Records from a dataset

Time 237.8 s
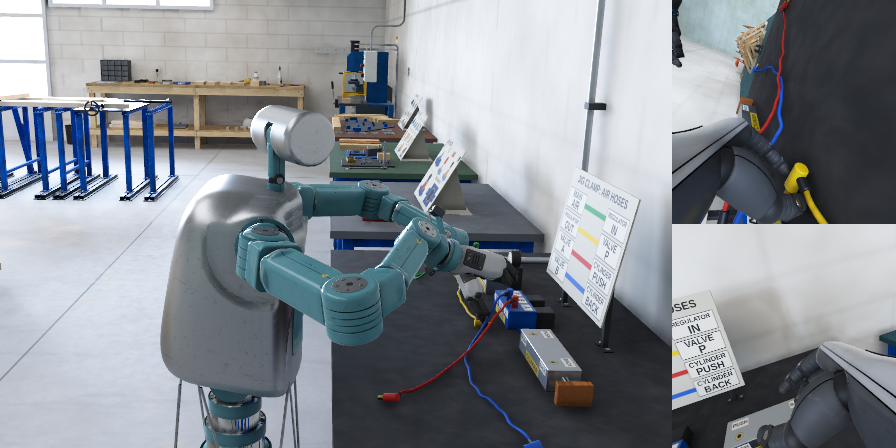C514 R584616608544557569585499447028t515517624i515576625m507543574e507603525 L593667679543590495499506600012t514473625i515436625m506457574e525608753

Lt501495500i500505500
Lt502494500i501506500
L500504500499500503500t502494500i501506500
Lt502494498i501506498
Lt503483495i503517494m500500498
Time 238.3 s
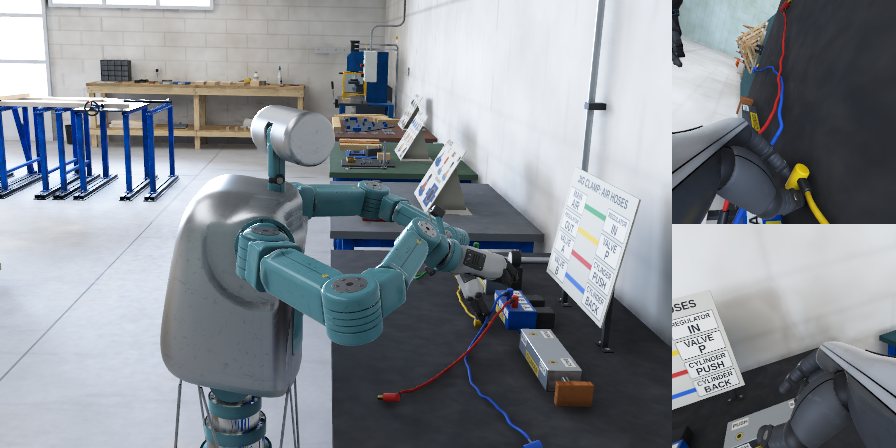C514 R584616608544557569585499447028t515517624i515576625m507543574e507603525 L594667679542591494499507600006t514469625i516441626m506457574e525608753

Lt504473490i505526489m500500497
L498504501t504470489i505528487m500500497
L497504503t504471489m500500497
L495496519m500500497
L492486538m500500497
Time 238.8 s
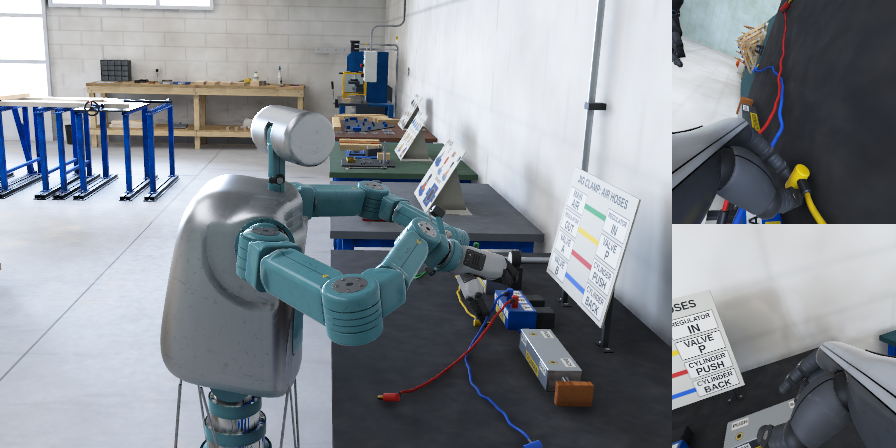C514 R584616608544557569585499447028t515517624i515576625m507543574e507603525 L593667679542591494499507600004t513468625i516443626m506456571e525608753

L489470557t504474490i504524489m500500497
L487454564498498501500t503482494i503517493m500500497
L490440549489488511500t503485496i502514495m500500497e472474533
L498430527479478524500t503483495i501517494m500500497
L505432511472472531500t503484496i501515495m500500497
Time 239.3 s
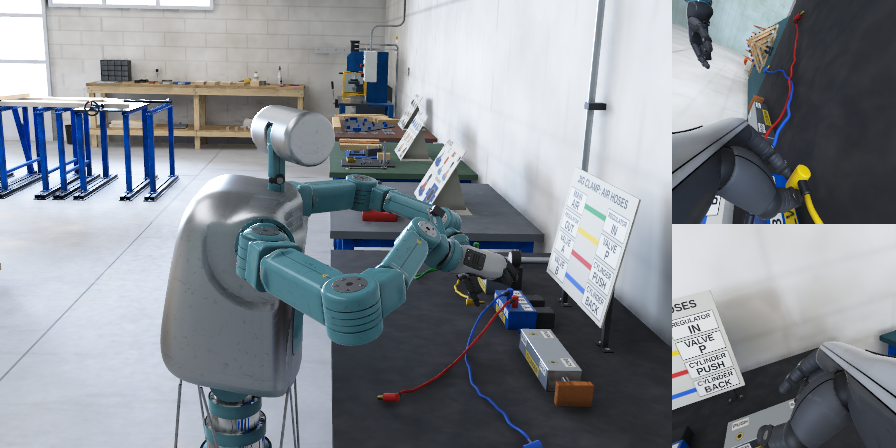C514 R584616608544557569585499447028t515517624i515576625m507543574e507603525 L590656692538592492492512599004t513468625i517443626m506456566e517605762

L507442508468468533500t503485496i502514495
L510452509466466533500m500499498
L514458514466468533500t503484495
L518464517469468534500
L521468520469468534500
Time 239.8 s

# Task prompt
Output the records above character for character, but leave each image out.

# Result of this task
Time 237.8 s
C514 R584616608544557569585499447028t515517624i515576625m507543574e507603525 L593667679543590495499506600012t514473625i515436625m506457574e525608753

Lt501495500i500505500
Lt502494500i501506500
L500504500499500503500t502494500i501506500
Lt502494498i501506498
Lt503483495i503517494m500500498
Time 238.3 s
C514 R584616608544557569585499447028t515517624i515576625m507543574e507603525 L594667679542591494499507600006t514469625i516441626m506457574e525608753

Lt504473490i505526489m500500497
L498504501t504470489i505528487m500500497
L497504503t504471489m500500497
L495496519m500500497
L492486538m500500497
Time 238.8 s
C514 R584616608544557569585499447028t515517624i515576625m507543574e507603525 L593667679542591494499507600004t513468625i516443626m506456571e525608753

L489470557t504474490i504524489m500500497
L487454564498498501500t503482494i503517493m500500497
L490440549489488511500t503485496i502514495m500500497e472474533
L498430527479478524500t503483495i501517494m500500497
L505432511472472531500t503484496i501515495m500500497
Time 239.3 s
C514 R584616608544557569585499447028t515517624i515576625m507543574e507603525 L590656692538592492492512599004t513468625i517443626m506456566e517605762

L507442508468468533500t503485496i502514495
L510452509466466533500m500499498
L514458514466468533500t503484495
L518464517469468534500
L521468520469468534500
Time 239.8 s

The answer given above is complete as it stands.